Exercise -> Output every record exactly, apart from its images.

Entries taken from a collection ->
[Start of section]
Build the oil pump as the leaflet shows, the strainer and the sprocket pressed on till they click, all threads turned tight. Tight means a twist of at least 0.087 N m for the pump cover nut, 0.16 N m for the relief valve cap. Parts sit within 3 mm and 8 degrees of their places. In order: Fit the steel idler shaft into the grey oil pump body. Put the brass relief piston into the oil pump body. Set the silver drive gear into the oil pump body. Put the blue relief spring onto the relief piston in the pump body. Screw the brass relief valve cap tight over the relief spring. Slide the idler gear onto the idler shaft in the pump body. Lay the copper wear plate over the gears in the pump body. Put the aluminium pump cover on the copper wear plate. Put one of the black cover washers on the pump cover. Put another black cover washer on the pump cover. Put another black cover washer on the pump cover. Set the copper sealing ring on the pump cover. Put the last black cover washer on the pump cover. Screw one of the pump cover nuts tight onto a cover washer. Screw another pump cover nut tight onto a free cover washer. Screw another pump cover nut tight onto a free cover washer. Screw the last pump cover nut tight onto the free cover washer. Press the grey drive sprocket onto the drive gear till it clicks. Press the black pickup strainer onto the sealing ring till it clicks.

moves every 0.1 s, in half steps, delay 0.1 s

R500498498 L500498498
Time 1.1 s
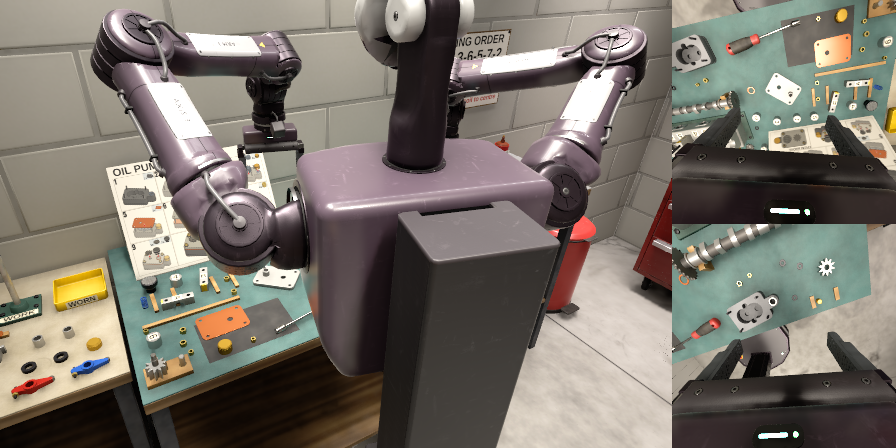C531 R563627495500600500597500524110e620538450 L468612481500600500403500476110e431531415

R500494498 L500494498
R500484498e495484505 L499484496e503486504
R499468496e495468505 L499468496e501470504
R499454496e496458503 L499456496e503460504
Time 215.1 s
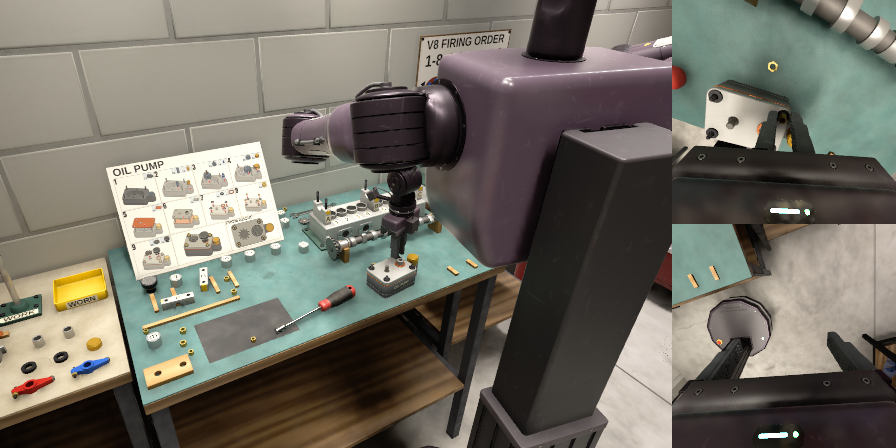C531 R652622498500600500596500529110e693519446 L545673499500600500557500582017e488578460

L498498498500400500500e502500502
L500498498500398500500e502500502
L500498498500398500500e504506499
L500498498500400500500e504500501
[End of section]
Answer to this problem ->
Build the oil pump as the leaflet shows, the strainer and the sprocket pressed on till they click, all threads turned tight. Tight means a twist of at least 0.087 N m for the pump cover nut, 0.16 N m for the relief valve cap. Parts sit within 3 mm and 8 degrees of their places. In order: Fit the steel idler shaft into the grey oil pump body. Put the brass relief piston into the oil pump body. Set the silver drive gear into the oil pump body. Put the blue relief spring onto the relief piston in the pump body. Screw the brass relief valve cap tight over the relief spring. Slide the idler gear onto the idler shaft in the pump body. Lay the copper wear plate over the gears in the pump body. Put the aluminium pump cover on the copper wear plate. Put one of the black cover washers on the pump cover. Put another black cover washer on the pump cover. Put another black cover washer on the pump cover. Set the copper sealing ring on the pump cover. Put the last black cover washer on the pump cover. Screw one of the pump cover nuts tight onto a cover washer. Screw another pump cover nut tight onto a free cover washer. Screw another pump cover nut tight onto a free cover washer. Screw the last pump cover nut tight onto the free cover washer. Press the grey drive sprocket onto the drive gear till it clicks. Press the black pickup strainer onto the sealing ring till it clicks.

moves every 0.1 s, in half steps, delay 0.1 s

R500498498 L500498498
Time 1.1 s
C531 R563627495500600500597500524110e620538450 L468612481500600500403500476110e431531415

R500494498 L500494498
R500484498e495484505 L499484496e503486504
R499468496e495468505 L499468496e501470504
R499454496e496458503 L499456496e503460504
Time 215.1 s
C531 R652622498500600500596500529110e693519446 L545673499500600500557500582017e488578460

L498498498500400500500e502500502
L500498498500398500500e502500502
L500498498500398500500e504506499
L500498498500400500500e504500501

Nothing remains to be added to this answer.